7.11.08

O Nord Kivu, a ajuda humanitária e o desperdício

Hoje deixei um comentário a um post de Suzana Toscano no blog Quarta República. O tema apaixona-me - já deixei algumas histórias aqui no Don Vivo, de coisas que se passaram ou pelas quais passei naquelas bandas.

Poucas, porque ao mesmo tempo me repugna - no Burundi vivi aquele que foi, de longe, o ano mais intenso da minha vida, tanto do ponto de vista pessoal como profissional. No Zaire não andou muito longe: três evacuações em três meses, uma das quais debaixo de fogo, como nos filmes: o avião na pista com os motores a trabalhar, os caixotes de material que tinha recuperado lançado para dentro dele, uma mãe que teve de escolher quais dos filhos traria connosco e quais deixava lá ficar. Ao todo, o avião não chegou a estar parado na pista mais de dois ou três minutos.

Os miúdos que vi com cicatrizes à volta da cabeça: os machetes não tinham ido suficientemente fundo para os matar, e eles tinham aquelas cicatrizes, ainda recentes, algumas ainda com sangue, como coroas em redor do crânio, a toda a volta, como um turbante sem pano; ou o miúdo que passou ninguém sabe quantos dias - provavelmente cinco ou seis - debaixo de uma pilha de cadáveres numa igreja; as duas famílias de Hutus que dormiram durante mais de um mês no meu escritório, porque eram acusadas de terem participado activamente no genocídio e ninguém sabia o que fazer com eles - pô-los na rua era condená-los a uma morte certa, e atroz; os corpos que chegavam à praia pelo rio que vinha do Ruanda - num ano, os crocodilos desse rio passaram de segundos maiores a maiores do mundo.
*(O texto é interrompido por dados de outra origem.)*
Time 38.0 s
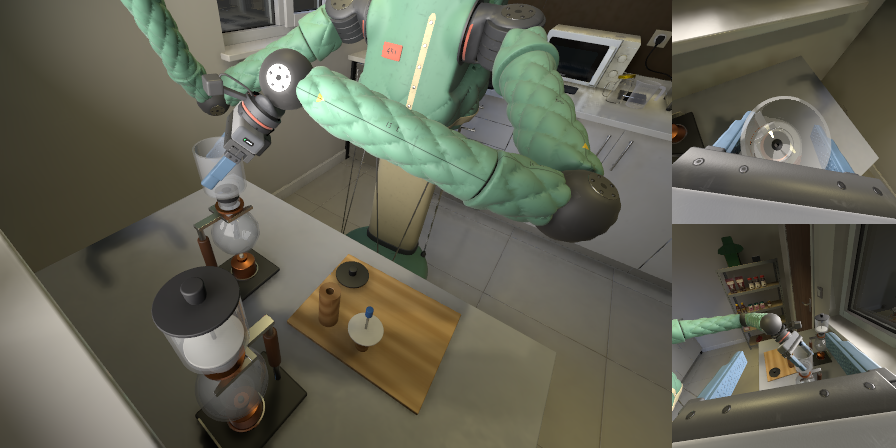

Cresceram em média um metro cada; o Governador da província que exigia 10% do valor da ajuda que dávamos aos refugiados - e eu fechava os olhos. O CICR não era uma agência de luta contra a corrupção e, por muito que isso custasse, do outro lado da balança estavam 30,000 pessoas que sem a nossa ajuda morreriam de fome (morreriam? Hoje não sei). Ou - creio que esta foi realmente a pior por que passei - os 19 padres e freiras que foram massacrados porque as minhas chefias em Kinshasa não quiseram que eu enviasse um avião para os ir buscar. Falava com eles todos os dias pela rádio, e todos os dias eles me pediam ajuda, e todos os dias eu gritava na rádio - literalmente, não é uma força de expressão - com Kinshasa e todos os dias eles me diziam que não. Um dia os padres não responderam à chamada rádio e eu pensei que tinham sido, finalmente, evacuados. Só em Genève soube do massacre, 19 padres e freiras que o CICR não quis ir buscar por razões que ainda hoje gostaria de perceber, e que ainda hoje, quando penso nisso, me dão náuseas e uma raiva sem fim.
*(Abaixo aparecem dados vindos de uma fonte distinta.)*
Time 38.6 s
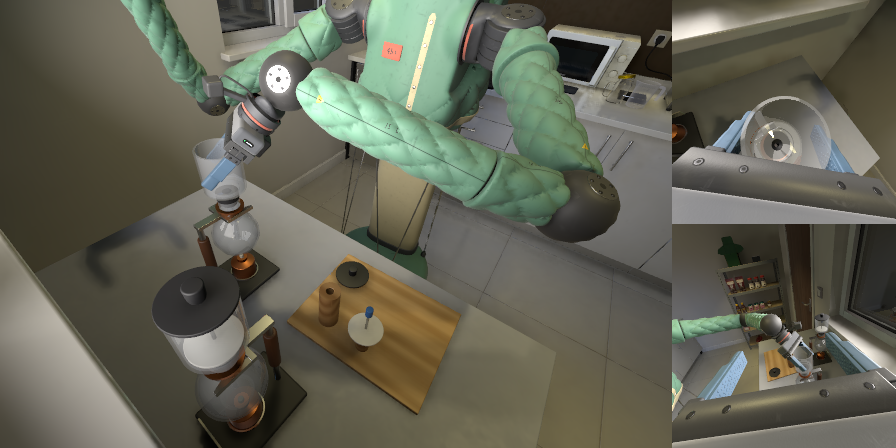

Os colegas com quem convivi - sobretudo as de algumas ONG como a Médecins sans Frontières, da qual faziam parte as duas únicas pessoas que assistiam 120,000 (não é um erro: cento e vinte mil pessoas) em Lubutu: duas raparigas sem as quais a palavra coragem não teria, para mim, o significado que tem hoje. Os riscos de morte - riscos reais, não eram potenciais - que corríamos, os meus colegas, os funcionários das ONG, eu, tanto em Bujumbura como no terreno, as festas delirantes que dávamos, as homéricas bebedeiras nas quais a pressão se diluía, a semana de R&R que passei em Nairobi - não foi uma semana, porque havia trabalho a mais, e foi só uma vez, e de qualquer forma Nairobi é uma cidade horrível; ao fim de dois dias eu já estava farto até aos cabelos e pedi para voltar; os hipopótamos no Clube Náutico de Bujumbura - havia um marinheiro só para nos indicar quando podíamos sair ou quando podíamos entrar, porque eles mordiam os barcos.
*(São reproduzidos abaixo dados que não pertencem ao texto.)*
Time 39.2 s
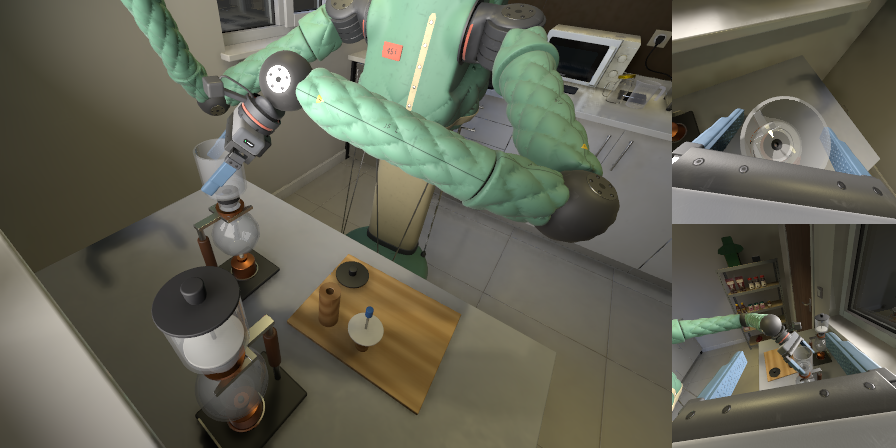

Tudo isso para uma coisa que cada vez mais me aparece como uma inutilidade, como um desperdício de dinheiro, como um erro.

Às vezes apetece-me falar disso, dos efeitos perversos que a ajuda leva para aqueles países, a cultura de assistência que se está a criar - um dia, no Zaire um IDP (Internally Displaced Person) que estava em fuga, dizia, há cinco ou seis anos disse-me "hoje estamos aqui. Damos-vos (nessa altura eu trabalhava para o CICR) dois dias para nos trazerem comida e depois continuamos até chegar a Angola". (Nesse dia perdi um pouco a calma e respondi-lhe que "quem decidia quantos dias demoraríamos a levar-lhe comida éramos nós, e que se ele não estava contente com o serviço podia ir-se embora já".)

O medo - que não era bem medo, era tensão - permanente. À noite (enquanto não houve recolher obrigatório) em Bujumbura não se podia atravessar uma rua a pé. Atravessar uma rua, não é percorrê-la: é atravessar uma avenida larga como a 5 de Outubro, a pé.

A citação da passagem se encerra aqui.